Suppose $K = 3$. Then the subset of nodes $\{A\}, \{B, E\}, \{C, E\}, \{D, G\}$ and $\{B, E, F\}$ are some of the $K$-anti-ancestral subsets of the tree, because they all have between $1$ and $K = 3$ nodes and within each subset there doesn't exist a pair of nodes such that one is an ancestor of the other.

On the other hand, $\{A, B\}$ is not a $K$-anti-ancestral subset because $A$ is an ancestor of $B$, $\{A, G\}$ isn't one because $A$ is an ancestor of $G$ and $\{C, B, D\}$ isn't one either because $B$ is an ancestor of both $C$ and $D$. The subset $\{C, D, E, F\}$, even though it doesn't contain a node that is an ancestor of another one, is not a $K$-anti-ancestral subset because it has $4 > K = 3$ nodes. Similarly, the empty set $\emptyset$ is not one either because it contains $0$ elements.

The value of the $K$-anti-ancestral subset $\{A\}$ is $6$; the value of $\{B, E\}$ is $3 + 1 = 4$; the value of $\{C, E\}$ is $4 + 1 = 5$; the value of $\{D, G\}$ is $-1 + 1 = 0$ and the value of $\{B, E, F\}$ is $3 + 1 + (-5) = -2$. Since the tree is small, it's easy to convince yourself by inspection that the maximum possible value of any $K$-anti-ancestral subset is $6$. However, notice that there might be several ways to achieve the maximum value: $\{A\}$ and $\{C, E, G\}$ both have value $6$. You are only asked to find the value of the maximum $K$-anti-ancestral subset so it doesn't really matter how many of them exist.

Input

The input contains several test cases (at most $50$). Each test case is described on three lines:

The first line contains two integers $n$ and $K$, the number of nodes in the tree and the parameter $K$ as explained above. Assume $2 \leq n \leq 10^5$ and $1 \leq K \leq 100$ (notice that these constraints guarantee that there will always exist at least one $K$-anti-ancestral subset, e.g. by taking a single node). The nodes will be numbered $0$ through $n-1$. The root of the tree will always be node $0$. You can assume that the tree will always be connected, i.e., there will always exist a path connecting any pair of nodes.

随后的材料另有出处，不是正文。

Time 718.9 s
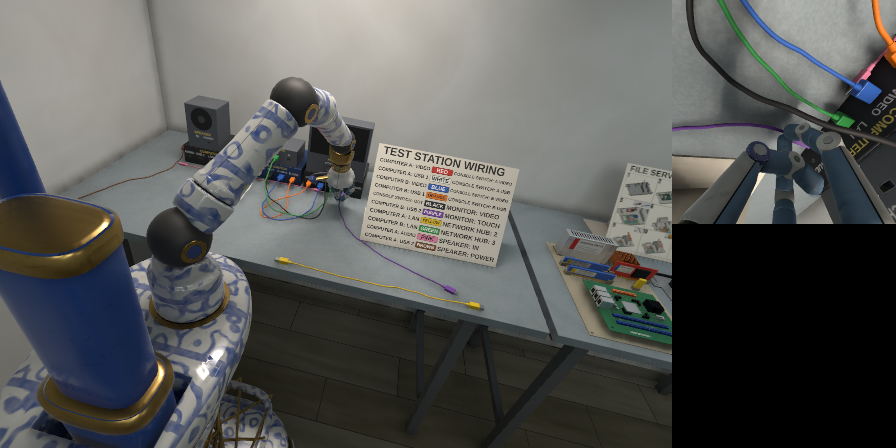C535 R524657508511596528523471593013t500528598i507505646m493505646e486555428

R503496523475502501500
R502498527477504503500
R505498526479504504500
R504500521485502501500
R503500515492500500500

The second line contains $n$ integers separated by spaces. These integers represent the values of nodes $0$ through $n-1$ (the first integer is the value of node $0$, the second integer is the value of node $1$ and so on ~ the last integer is the value of node $n-1$). The value of any node will always be between $-100$ and $100$, inclusive.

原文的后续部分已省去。